The fair trade movement (fig. iv.9), which has grown to considerable proportions during the last few decades, reflects an attempt to address some of the inequities in the producing countries. With the goal of turning tea from an exploitative crop to an opportunity for social empowerment, fair trade organizations have set up the monitoring of fair labor practices, health and living conditions, and environmental standards on the plantations; they also collect fair trade premiums in the consuming countries and send them back to the plantation communities to be used according to their needs. While this work represents a worthy effort in the right direction and has achieved some important goals, critics contend that it caters mostly to large-plantation owners—ironically subsidizing a dysfunctional structure left over from exploitative colonial practices—and fails to address the needs of small-scale growers, who are increasingly being squeezed out in the global economy and are therefore the ones most in need of help. Others note that it is too easy to acquire the status of "fair trade retailer" by adding just a few fair trade teas to the general catalog and that some retailers take advantage of this, motivated by the desire to capture the fair trade market and not by a true respect for ethical practices. In some cases, the plantation communities complain that they never see the premiums. Still others contend that the fair trade system does not accomplish much that progressive and fair-minded tea estate managers and owners have not already implemented without the bureaucracy, paperwork, and fees required for fair trade certification.
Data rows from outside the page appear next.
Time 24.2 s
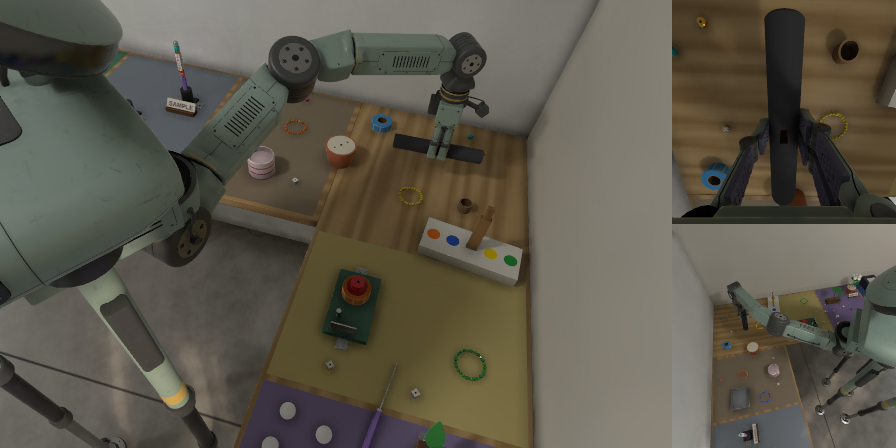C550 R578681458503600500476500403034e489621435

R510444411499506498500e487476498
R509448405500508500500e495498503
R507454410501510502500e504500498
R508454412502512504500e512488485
Clrarly, more work needs to be done to create satisfactory living and working conditions for those who toil to produce the tea we enjoy; to build market access for small- and medium-scale tea growers and make the certification system accessible to them; to encourage the development of cooperatives among small farmers working in remote areas without infrastructure; and, last but not least, to develop and enforce regulations for truly sustainable environmental practices, so that nature's cycles may be preserved and respected instead of exploited and drained.